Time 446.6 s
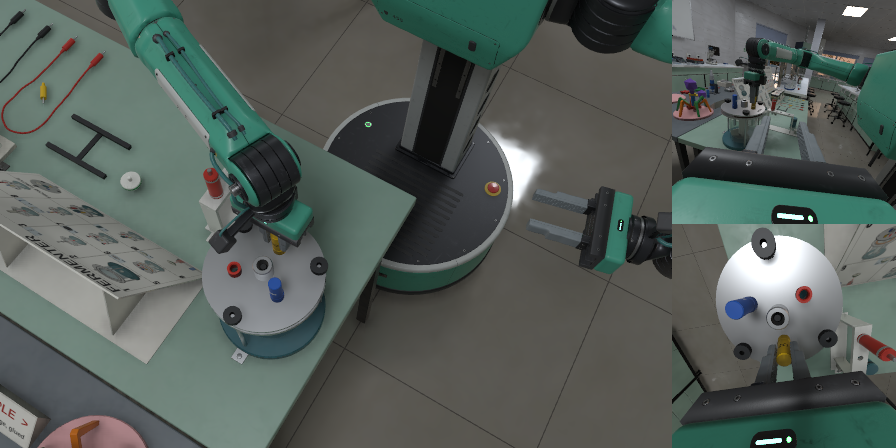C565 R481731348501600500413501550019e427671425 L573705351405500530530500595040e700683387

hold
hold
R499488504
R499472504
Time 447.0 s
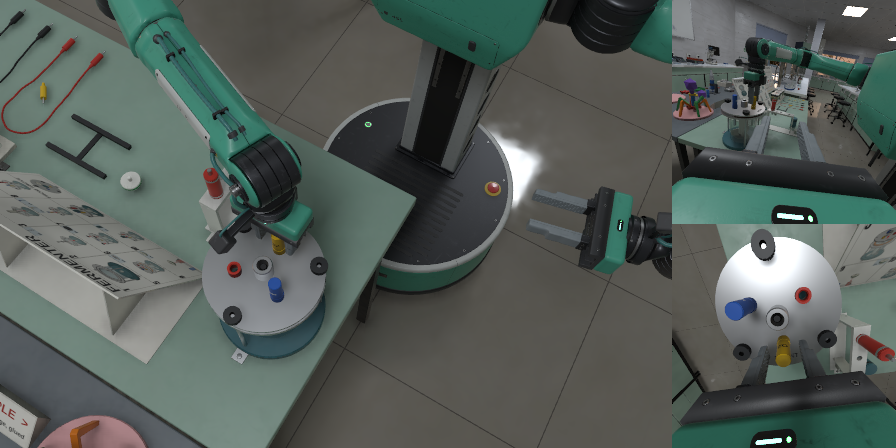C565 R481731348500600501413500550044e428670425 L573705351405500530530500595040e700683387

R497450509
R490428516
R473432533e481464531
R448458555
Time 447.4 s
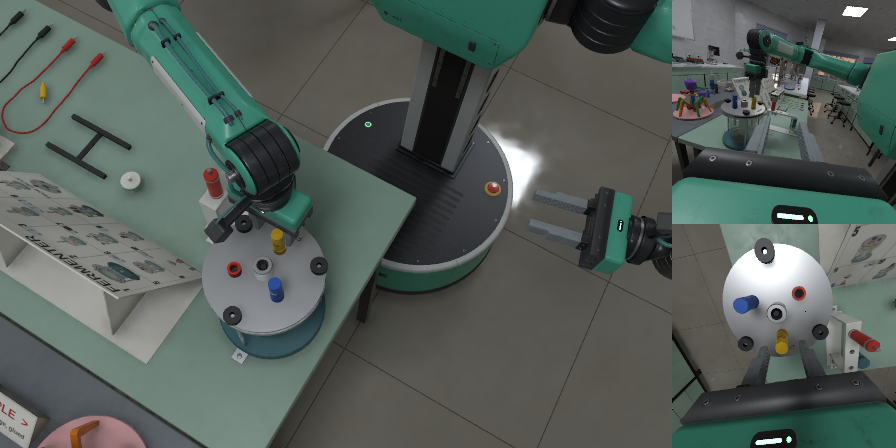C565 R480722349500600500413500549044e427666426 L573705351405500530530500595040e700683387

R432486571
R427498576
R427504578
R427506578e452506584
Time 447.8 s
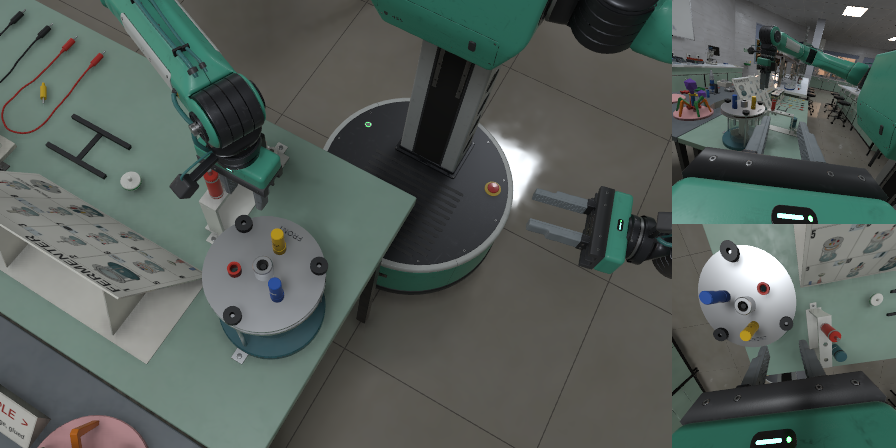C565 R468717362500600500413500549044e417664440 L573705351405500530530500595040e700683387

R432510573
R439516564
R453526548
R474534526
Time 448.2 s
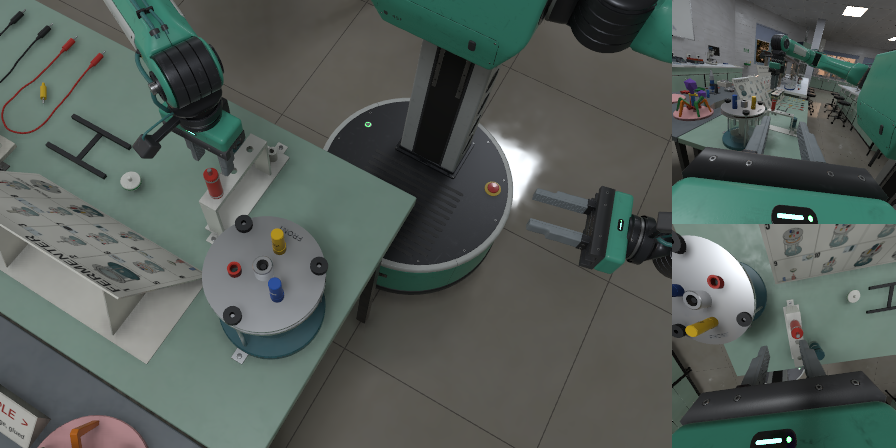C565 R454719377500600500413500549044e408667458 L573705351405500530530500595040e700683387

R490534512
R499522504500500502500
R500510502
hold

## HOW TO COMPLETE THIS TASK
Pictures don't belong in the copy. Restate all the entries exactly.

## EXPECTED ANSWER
Time 446.6 s
C565 R481731348501600500413501550019e427671425 L573705351405500530530500595040e700683387

hold
hold
R499488504
R499472504
Time 447.0 s
C565 R481731348500600501413500550044e428670425 L573705351405500530530500595040e700683387

R497450509
R490428516
R473432533e481464531
R448458555
Time 447.4 s
C565 R480722349500600500413500549044e427666426 L573705351405500530530500595040e700683387

R432486571
R427498576
R427504578
R427506578e452506584
Time 447.8 s
C565 R468717362500600500413500549044e417664440 L573705351405500530530500595040e700683387

R432510573
R439516564
R453526548
R474534526
Time 448.2 s
C565 R454719377500600500413500549044e408667458 L573705351405500530530500595040e700683387

R490534512
R499522504500500502500
R500510502
hold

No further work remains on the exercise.